We have been trained to measure our value by the quantity of our output, and it doesn’t just pertain to work. We are conditioned to feel guilty if we cannot be everything to everyone. To make matters worse, while the expectation is to produce quantity, that doesn’t negate the unspoken rule that we must also be concerned with the quality of our work and endeavors. Quantity over quality just doesn’t work, no matter how many times its retweeted.
So what do we do about it? How can we maximize our output while protecting the quality and integrity of our work without going utterly insane? I wish I had the magic answer, but this is one of those mysteries that will always remain. We can, however, learn to play the game by being very strategic in our endeavors.
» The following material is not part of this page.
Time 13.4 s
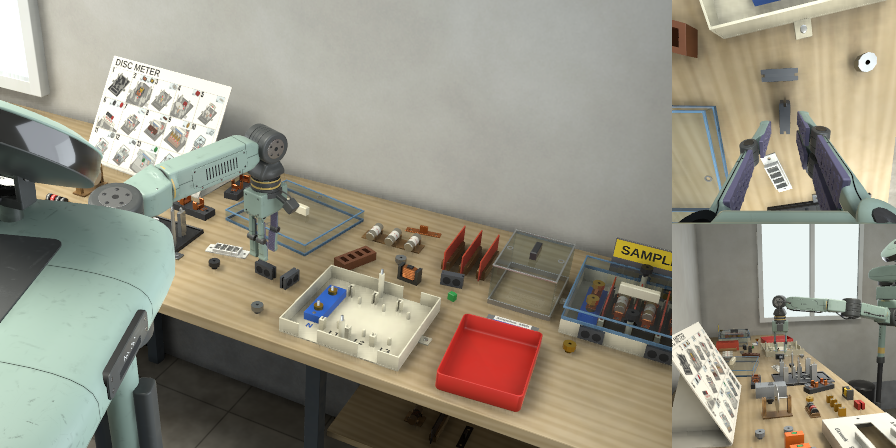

If we focus on the things that will bring us the most success, in terms of both quality and quantity, we have a stronger chance at being able to make it all work. In order to do this while living in this society of opportunity, we have to learn to say “no”. There’s really “no” way around it.
While it may seem like declining opportunities may be taking a step backward, it is very important to recognize our limits, making sure that we actually have the time and energy to successfully accomplish the tasks for which we are already responsible. Always saying “yes” can lead to the production of our less than best results as well as professional burnout.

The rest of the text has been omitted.